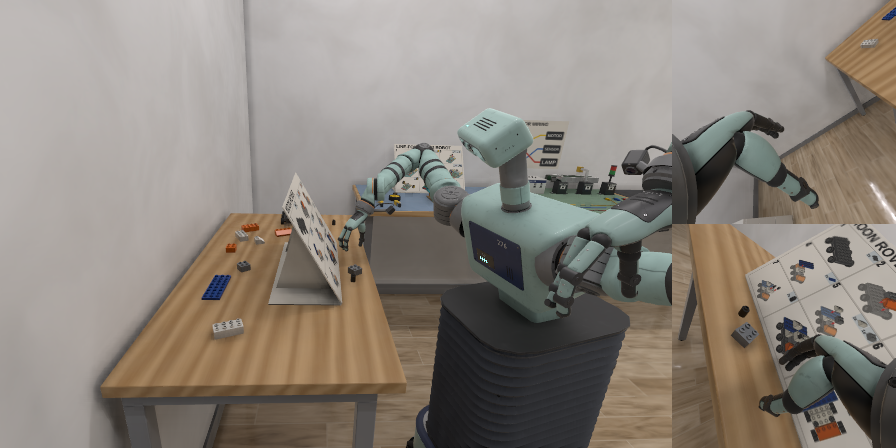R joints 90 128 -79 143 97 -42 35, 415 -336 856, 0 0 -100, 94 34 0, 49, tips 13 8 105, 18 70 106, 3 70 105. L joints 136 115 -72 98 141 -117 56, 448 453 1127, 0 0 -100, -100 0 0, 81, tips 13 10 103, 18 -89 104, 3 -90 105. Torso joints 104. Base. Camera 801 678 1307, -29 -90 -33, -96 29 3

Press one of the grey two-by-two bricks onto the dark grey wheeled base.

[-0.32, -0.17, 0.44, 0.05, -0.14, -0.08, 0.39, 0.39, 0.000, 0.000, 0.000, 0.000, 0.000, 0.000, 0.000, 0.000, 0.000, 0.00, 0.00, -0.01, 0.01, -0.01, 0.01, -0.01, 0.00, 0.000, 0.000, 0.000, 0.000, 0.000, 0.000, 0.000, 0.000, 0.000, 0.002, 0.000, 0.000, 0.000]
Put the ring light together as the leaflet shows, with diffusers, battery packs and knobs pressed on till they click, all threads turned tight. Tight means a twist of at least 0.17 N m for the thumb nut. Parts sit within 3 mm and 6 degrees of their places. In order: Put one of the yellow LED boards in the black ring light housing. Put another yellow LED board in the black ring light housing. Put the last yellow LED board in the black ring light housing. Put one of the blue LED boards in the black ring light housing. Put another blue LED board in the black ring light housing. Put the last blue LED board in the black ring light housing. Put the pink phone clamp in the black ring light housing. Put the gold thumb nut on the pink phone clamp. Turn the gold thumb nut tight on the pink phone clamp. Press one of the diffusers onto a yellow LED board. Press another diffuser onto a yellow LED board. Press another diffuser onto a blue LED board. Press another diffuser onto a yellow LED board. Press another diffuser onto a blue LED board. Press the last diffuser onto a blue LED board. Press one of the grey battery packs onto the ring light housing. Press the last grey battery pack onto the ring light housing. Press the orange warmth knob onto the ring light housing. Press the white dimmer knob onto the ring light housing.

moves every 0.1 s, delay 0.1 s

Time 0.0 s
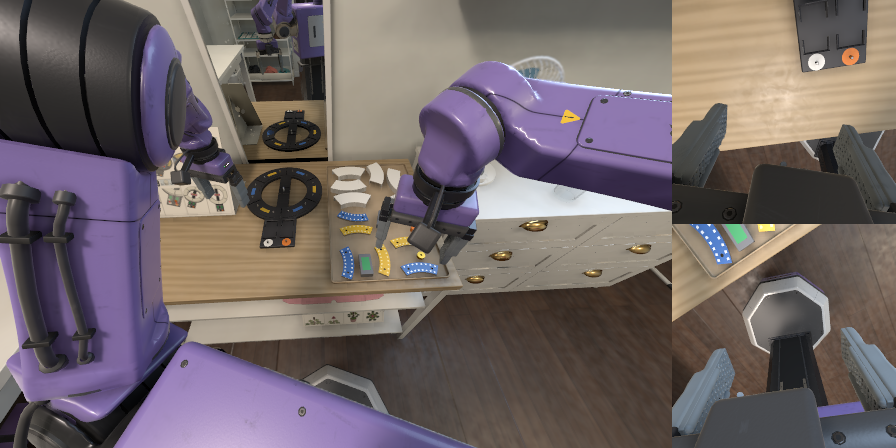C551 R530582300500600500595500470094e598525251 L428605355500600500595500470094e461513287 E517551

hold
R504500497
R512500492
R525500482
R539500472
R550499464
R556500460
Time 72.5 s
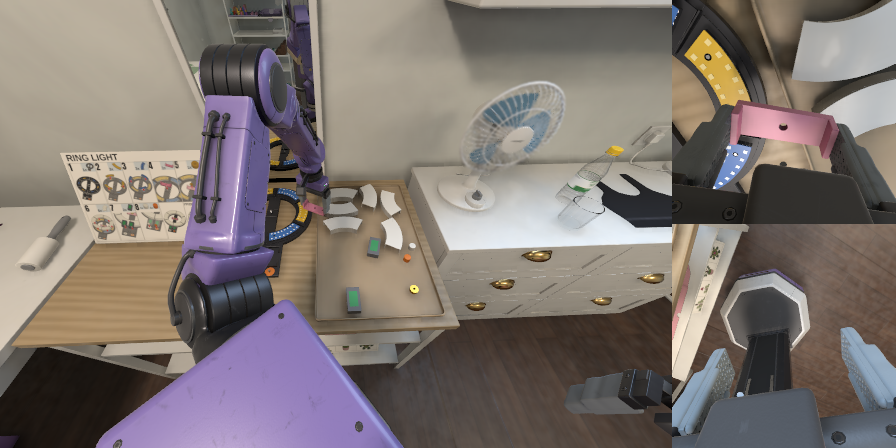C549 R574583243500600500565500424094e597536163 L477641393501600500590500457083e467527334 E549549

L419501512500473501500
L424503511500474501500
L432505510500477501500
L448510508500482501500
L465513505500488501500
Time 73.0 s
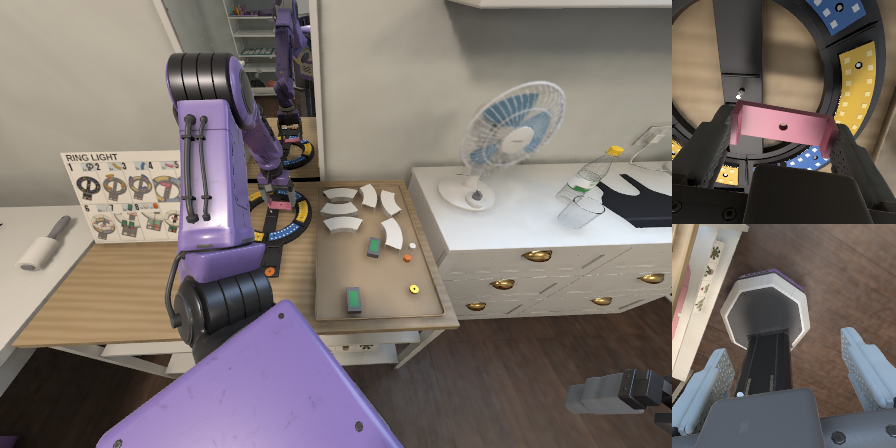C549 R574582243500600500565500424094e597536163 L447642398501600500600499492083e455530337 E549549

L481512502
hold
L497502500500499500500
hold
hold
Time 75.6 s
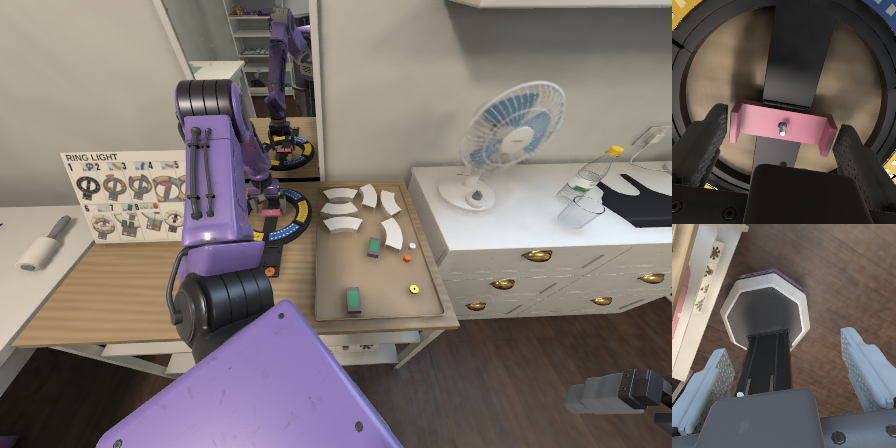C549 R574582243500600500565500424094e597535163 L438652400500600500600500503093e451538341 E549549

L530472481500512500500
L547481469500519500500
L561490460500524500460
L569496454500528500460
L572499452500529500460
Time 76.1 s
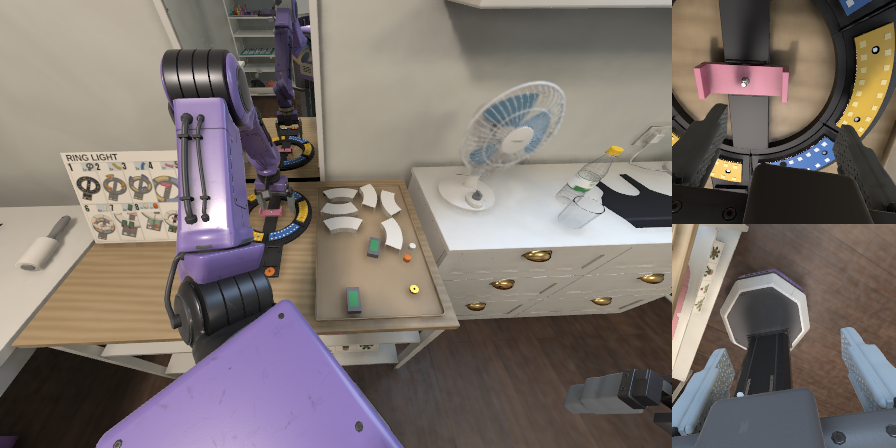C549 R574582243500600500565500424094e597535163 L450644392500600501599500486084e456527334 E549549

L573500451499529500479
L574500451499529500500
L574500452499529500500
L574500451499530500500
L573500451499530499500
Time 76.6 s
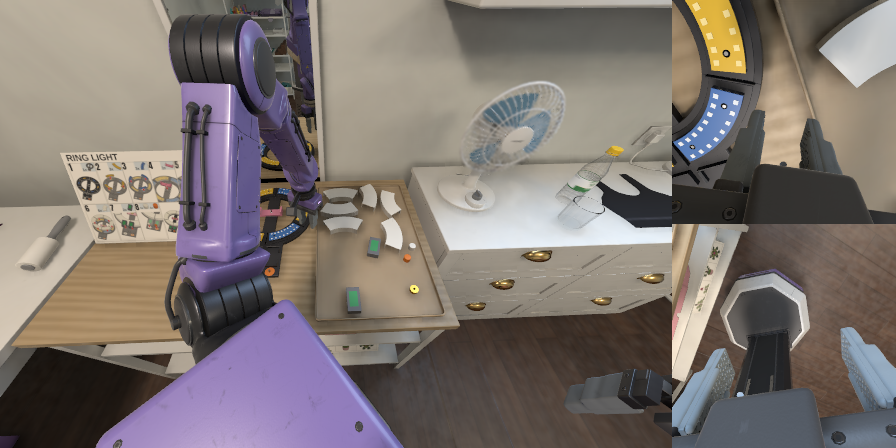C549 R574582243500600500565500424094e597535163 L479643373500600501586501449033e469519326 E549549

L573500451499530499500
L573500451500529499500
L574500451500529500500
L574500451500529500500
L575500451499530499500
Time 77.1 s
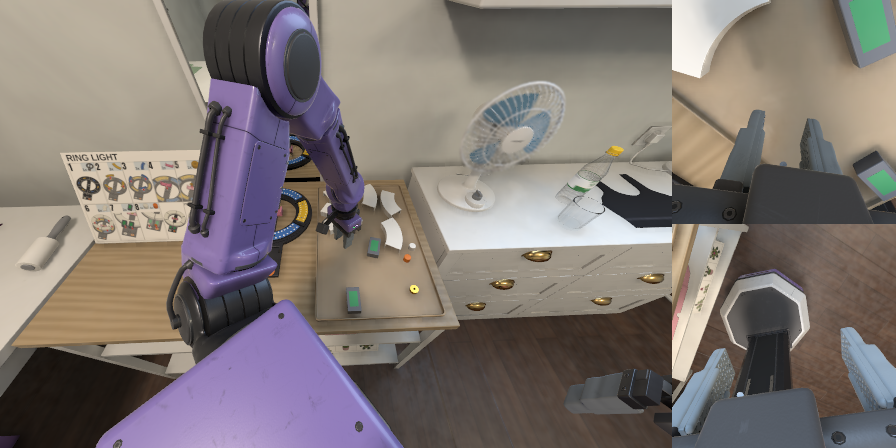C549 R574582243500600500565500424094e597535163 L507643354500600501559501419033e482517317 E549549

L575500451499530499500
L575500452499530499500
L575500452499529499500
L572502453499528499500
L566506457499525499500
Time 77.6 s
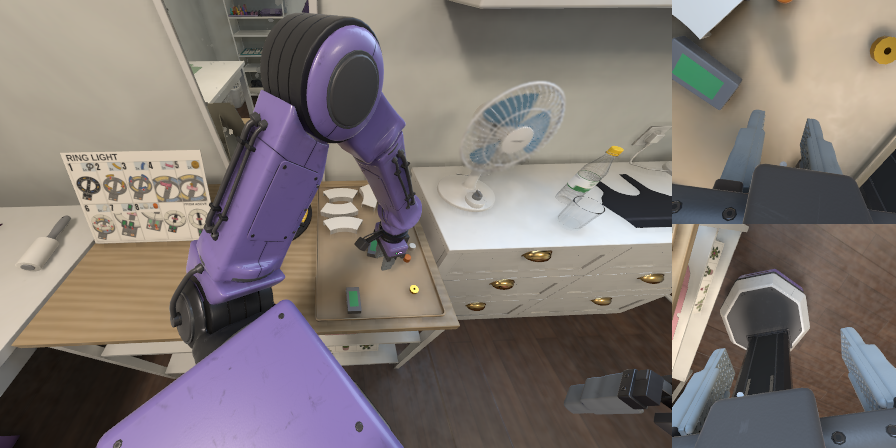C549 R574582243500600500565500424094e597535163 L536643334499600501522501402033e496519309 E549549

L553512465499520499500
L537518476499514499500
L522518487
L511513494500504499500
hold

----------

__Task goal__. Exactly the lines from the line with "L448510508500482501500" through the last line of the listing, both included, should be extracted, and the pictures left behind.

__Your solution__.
L448510508500482501500
L465513505500488501500
Time 73.0 s
C549 R574582243500600500565500424094e597536163 L447642398501600500600499492083e455530337 E549549

L481512502
hold
L497502500500499500500
hold
hold
Time 75.6 s
C549 R574582243500600500565500424094e597535163 L438652400500600500600500503093e451538341 E549549

L530472481500512500500
L547481469500519500500
L561490460500524500460
L569496454500528500460
L572499452500529500460
Time 76.1 s
C549 R574582243500600500565500424094e597535163 L450644392500600501599500486084e456527334 E549549

L573500451499529500479
L574500451499529500500
L574500452499529500500
L574500451499530500500
L573500451499530499500
Time 76.6 s
C549 R574582243500600500565500424094e597535163 L479643373500600501586501449033e469519326 E549549

L573500451499530499500
L573500451500529499500
L574500451500529500500
L574500451500529500500
L575500451499530499500
Time 77.1 s
C549 R574582243500600500565500424094e597535163 L507643354500600501559501419033e482517317 E549549

L575500451499530499500
L575500452499530499500
L575500452499529499500
L572502453499528499500
L566506457499525499500
Time 77.6 s
C549 R574582243500600500565500424094e597535163 L536643334499600501522501402033e496519309 E549549

L553512465499520499500
L537518476499514499500
L522518487
L511513494500504499500
hold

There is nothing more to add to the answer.